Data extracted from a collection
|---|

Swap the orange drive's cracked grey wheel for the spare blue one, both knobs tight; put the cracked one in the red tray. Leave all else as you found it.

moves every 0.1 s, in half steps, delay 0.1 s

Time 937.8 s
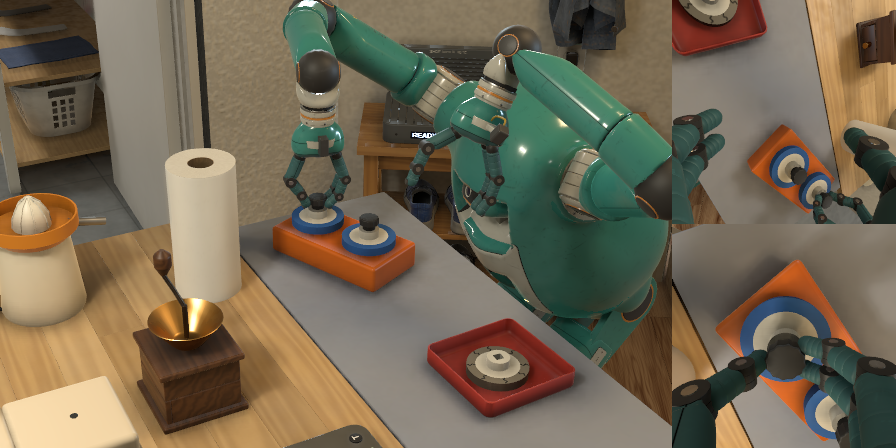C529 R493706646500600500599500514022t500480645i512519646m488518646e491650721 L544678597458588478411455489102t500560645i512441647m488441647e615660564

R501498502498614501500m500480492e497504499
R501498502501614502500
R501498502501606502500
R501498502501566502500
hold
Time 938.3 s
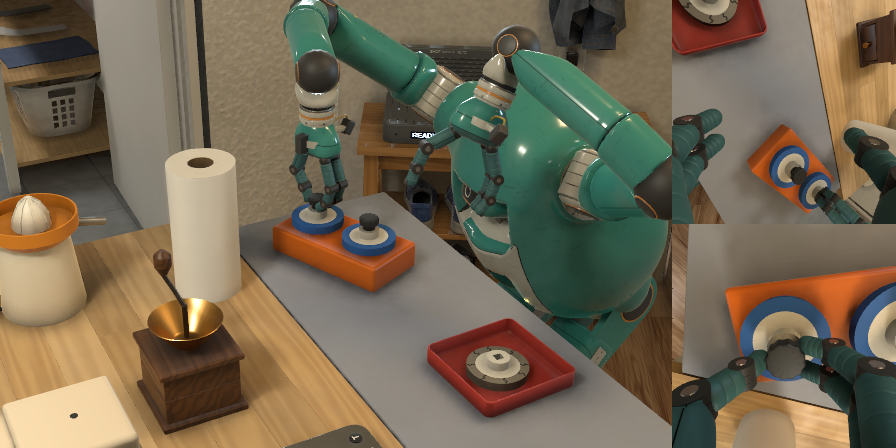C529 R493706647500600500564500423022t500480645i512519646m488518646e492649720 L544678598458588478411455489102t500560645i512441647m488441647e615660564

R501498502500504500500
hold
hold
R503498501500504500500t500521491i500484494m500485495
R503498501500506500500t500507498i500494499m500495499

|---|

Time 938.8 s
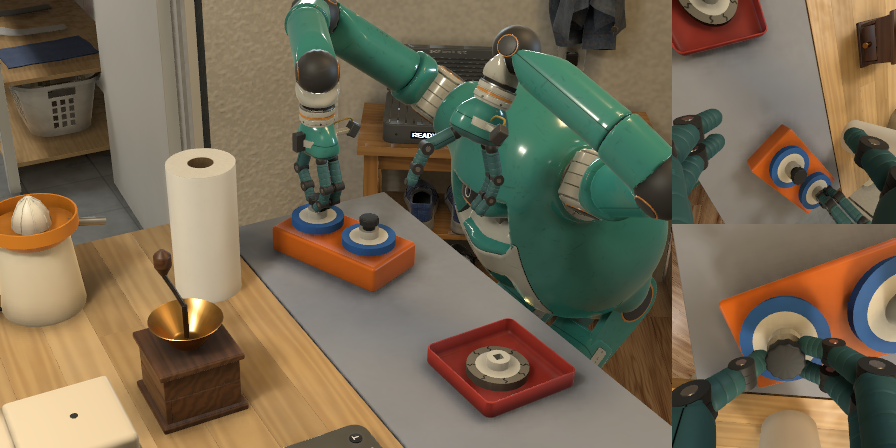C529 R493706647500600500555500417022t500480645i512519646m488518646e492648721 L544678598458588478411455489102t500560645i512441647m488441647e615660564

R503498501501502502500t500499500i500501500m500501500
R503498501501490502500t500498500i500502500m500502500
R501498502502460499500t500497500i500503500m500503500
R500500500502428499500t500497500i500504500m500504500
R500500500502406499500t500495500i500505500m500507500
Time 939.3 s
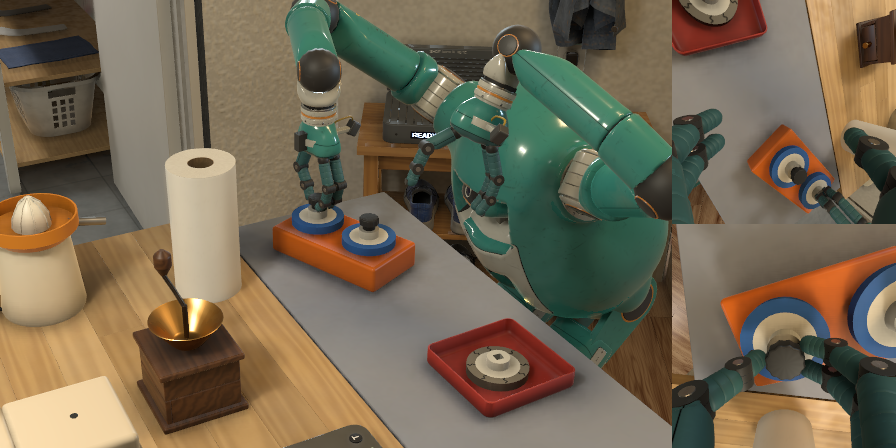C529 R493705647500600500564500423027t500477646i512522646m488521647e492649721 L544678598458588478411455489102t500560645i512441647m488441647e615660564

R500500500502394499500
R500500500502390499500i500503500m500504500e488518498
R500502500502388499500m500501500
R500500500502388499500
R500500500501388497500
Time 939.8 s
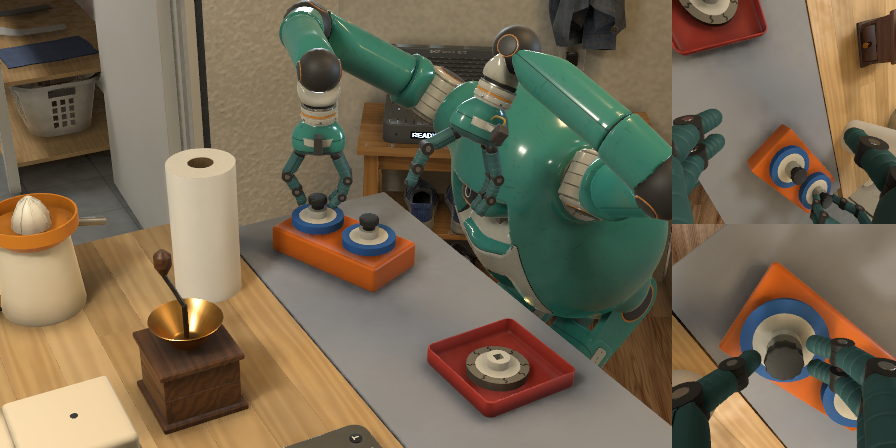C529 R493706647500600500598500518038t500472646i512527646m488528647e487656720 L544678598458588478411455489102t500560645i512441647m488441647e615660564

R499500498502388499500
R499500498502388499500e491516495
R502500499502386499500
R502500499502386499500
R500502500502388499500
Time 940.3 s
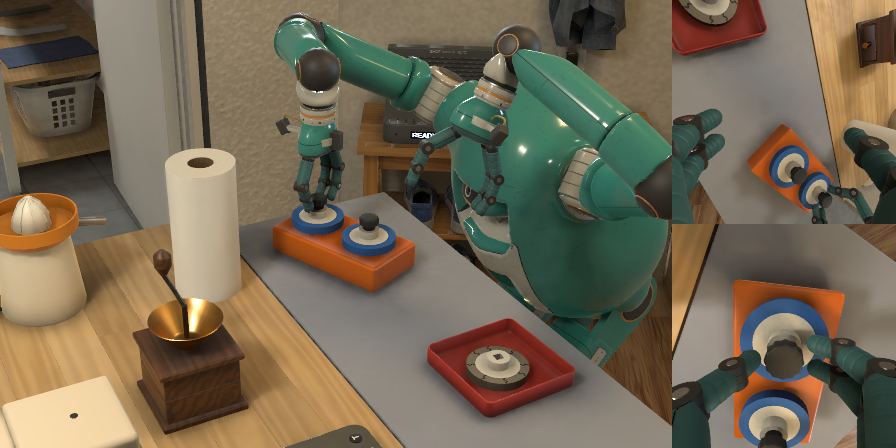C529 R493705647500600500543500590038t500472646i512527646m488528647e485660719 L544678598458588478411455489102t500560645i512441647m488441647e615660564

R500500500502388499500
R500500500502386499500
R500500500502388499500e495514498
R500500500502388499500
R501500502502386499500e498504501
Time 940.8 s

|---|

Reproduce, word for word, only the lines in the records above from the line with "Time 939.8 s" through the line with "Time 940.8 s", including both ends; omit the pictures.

Time 939.8 s
C529 R493706647500600500598500518038t500472646i512527646m488528647e487656720 L544678598458588478411455489102t500560645i512441647m488441647e615660564

R499500498502388499500
R499500498502388499500e491516495
R502500499502386499500
R502500499502386499500
R500502500502388499500
Time 940.3 s
C529 R493705647500600500543500590038t500472646i512527646m488528647e485660719 L544678598458588478411455489102t500560645i512441647m488441647e615660564

R500500500502388499500
R500500500502386499500
R500500500502388499500e495514498
R500500500502388499500
R501500502502386499500e498504501
Time 940.8 s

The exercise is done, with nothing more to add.